Em pequena oficina de costura em Cabul, a empresária afegã Sohaila Noori, 29 anos, observa sua força de trabalho drasticamente reduzida, de cerca de 30

Redação Publicado em 20/01/2022, às 00h00 - Atualizado às 14h59
Em pequena oficina de costura em Cabul, a empresária afegã Sohaila Noori, 29 anos, observa sua força de trabalho drasticamente reduzida, de cerca de 30 mulheres costurando lenços, vestidos e roupas de bebê.

Alguns meses atrás, antes de o movimento islâmico linha-dura Taliban retomar o poder, em agosto, ela empregava mais de 80 pessoas, a maioria mulheres, em três diferentes oficinas têxteis.
“No passado, tínhamos muito trabalho a fazer”, disse Noori, que está determinada a manter seu negócio funcionando para empregar o máximo de mulheres possível.
“Tínhamos diferentes tipos de contratos, podíamos pagar facilmente um salário aos nossos mestres alfaiates e a outros trabalhadores, mas atualmente não temos contratos.”
Com a economia do Afeganistão em profunda crise – bilhões de dólares em ajuda e reservas foram cortados, e a população comum têm pouco dinheiro até mesmo para o básico – empresas como a de Noori estão lutando para se manter de pé.
Para piorar a situação, o Talibã só permite que mulheres trabalhem sujeitas à sua interpretação da lei islâmica, levando algumas a deixar os empregos por medo de punição, uma vez que o grupo restringiu severamente a liberdade feminina quando governou pela primeira vez o país.
Direitos duramente conquistados nas últimas duas décadas foram rapidamente revertidos. Relatórios de especialistas em direitos internacionais e organizações trabalhistas desenharam nesta semana um quadro sombrio para o emprego feminino e o acesso ao espaço público.
Embora a crise econômica esteja atingindo todo o país – com algumas agências prevendo que isso deixará quase toda a população na pobreza nos próximos meses– o efeito é sentido desproporcionalmente pelas mulheres.
Os níveis de emprego entre afegãs caíram cerca de 16% no terceiro trimestre de 2021, de acordo com estudo da Organização Internacional do Trabalho (OIT) divulgado nessa quarta-feira (19). No caso dos homens, a queda foi 6%.
Para as trabalhadoras da oficina de Noori, a oportunidade de ganhar algum dinheiro supera outras preocupações.
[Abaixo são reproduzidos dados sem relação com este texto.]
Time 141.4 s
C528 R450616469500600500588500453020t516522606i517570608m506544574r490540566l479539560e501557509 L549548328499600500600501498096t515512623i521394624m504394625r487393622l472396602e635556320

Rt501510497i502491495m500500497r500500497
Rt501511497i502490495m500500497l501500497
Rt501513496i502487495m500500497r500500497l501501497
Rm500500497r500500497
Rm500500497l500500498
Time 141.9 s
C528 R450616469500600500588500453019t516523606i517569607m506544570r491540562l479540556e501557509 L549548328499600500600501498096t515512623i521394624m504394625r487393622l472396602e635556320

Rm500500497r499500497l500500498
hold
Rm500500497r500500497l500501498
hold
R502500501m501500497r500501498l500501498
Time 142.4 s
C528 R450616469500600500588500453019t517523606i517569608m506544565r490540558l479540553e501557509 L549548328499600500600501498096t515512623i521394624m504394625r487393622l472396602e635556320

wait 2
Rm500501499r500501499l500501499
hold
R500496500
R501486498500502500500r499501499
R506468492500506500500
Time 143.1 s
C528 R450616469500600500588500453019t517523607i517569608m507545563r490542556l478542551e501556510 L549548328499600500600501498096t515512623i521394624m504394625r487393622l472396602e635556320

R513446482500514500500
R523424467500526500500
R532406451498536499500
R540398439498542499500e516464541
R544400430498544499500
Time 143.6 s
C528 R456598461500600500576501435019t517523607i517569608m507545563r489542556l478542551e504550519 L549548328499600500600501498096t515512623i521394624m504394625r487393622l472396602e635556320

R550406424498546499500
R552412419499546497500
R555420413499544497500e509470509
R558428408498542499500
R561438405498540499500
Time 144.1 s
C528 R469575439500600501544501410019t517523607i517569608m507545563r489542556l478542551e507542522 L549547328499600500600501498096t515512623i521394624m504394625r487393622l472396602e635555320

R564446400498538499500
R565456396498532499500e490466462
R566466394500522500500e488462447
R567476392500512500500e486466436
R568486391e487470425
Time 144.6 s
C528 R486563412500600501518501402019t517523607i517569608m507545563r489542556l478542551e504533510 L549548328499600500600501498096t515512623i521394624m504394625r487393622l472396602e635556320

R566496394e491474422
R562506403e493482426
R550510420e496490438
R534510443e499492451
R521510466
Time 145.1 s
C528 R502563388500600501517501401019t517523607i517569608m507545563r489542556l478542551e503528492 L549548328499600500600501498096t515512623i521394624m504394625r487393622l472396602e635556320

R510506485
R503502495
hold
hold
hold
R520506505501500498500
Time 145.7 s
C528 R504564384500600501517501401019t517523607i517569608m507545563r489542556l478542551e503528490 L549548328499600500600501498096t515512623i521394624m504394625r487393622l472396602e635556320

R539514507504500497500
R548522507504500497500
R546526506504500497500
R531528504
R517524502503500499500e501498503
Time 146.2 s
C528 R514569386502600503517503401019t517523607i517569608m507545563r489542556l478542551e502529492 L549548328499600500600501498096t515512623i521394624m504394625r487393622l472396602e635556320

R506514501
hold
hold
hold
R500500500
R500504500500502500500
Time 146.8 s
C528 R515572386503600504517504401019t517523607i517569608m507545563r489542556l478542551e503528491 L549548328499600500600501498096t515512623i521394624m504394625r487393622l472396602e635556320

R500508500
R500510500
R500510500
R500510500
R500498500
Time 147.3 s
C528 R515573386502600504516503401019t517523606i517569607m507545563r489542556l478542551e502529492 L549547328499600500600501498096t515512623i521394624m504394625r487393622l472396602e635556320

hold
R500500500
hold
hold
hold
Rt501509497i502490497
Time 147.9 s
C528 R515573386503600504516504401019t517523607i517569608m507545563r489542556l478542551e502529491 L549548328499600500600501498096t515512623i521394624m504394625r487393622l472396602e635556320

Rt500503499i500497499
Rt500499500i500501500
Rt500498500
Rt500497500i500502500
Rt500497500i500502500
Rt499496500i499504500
“Principalmente nossas famílias estão preocupadas com nossa segurança. Nos ligam repetidamente quando não chegamos em casa a tempo, mas todos continuamos trabalhando porque temos problemas econômicos”, disse Lailuma, que forneceu apenas um nome por temer pela segurança.
Outra trabalhadora, Saleha, agora sustenta toda a família. “Minha renda mensal é de cerca de mil afeganes (US$ 10), e sou a única pessoa que trabalha na famíllia. Infelizmente, desde que o Talibã chegou ao poder, não há praticamente nenhuma renda.”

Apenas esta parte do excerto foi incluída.